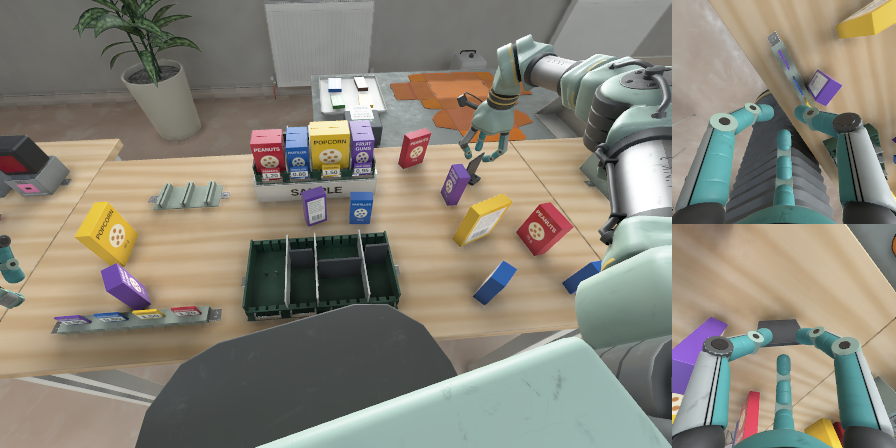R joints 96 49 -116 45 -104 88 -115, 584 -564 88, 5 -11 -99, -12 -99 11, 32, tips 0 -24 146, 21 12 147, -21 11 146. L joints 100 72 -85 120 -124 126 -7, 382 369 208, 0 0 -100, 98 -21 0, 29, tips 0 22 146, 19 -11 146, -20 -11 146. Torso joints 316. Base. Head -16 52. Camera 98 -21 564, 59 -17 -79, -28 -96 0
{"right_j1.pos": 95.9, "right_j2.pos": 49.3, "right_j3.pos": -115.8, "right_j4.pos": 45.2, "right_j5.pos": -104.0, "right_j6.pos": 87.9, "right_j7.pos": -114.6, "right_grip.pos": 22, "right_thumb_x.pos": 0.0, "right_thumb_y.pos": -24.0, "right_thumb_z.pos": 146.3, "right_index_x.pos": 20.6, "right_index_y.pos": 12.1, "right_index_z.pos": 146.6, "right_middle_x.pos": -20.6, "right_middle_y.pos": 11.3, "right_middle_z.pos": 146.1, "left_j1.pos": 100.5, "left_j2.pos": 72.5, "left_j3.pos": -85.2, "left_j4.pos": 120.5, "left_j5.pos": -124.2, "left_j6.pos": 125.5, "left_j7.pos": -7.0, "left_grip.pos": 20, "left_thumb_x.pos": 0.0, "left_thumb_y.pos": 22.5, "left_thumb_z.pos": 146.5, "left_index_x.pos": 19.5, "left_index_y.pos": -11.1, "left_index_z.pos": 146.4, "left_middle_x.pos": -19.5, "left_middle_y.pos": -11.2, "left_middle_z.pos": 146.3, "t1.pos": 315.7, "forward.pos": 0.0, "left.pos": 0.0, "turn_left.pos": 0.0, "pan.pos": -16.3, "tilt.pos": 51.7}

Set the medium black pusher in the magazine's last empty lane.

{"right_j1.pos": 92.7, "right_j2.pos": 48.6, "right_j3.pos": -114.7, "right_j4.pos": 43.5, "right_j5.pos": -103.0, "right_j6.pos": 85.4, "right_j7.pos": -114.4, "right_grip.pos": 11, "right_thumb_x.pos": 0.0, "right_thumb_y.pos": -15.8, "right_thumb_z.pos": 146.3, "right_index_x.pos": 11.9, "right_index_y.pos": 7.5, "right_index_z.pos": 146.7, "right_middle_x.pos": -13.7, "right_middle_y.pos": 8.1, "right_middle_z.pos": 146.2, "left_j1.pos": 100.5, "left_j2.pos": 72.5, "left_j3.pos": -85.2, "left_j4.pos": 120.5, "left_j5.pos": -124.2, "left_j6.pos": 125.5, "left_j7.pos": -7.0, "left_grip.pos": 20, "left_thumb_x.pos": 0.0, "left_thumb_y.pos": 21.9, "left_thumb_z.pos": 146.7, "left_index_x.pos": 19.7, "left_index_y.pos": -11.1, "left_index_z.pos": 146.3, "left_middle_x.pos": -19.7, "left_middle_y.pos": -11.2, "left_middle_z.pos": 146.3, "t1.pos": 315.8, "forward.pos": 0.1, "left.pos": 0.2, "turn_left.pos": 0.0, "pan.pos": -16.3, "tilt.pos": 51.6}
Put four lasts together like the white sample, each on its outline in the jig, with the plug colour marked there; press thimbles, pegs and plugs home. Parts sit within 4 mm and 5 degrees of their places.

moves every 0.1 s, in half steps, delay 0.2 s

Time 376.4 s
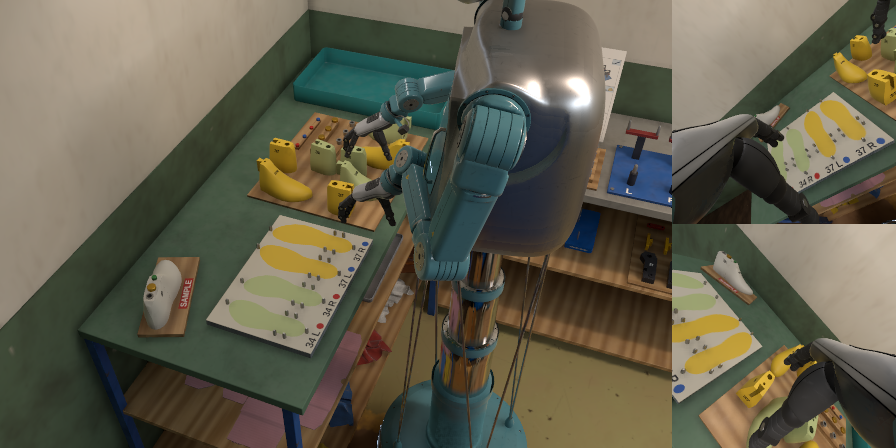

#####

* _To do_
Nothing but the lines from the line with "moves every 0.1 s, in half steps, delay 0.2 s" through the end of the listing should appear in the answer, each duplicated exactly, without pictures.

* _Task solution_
moves every 0.1 s, in half steps, delay 0.2 s

Time 376.4 s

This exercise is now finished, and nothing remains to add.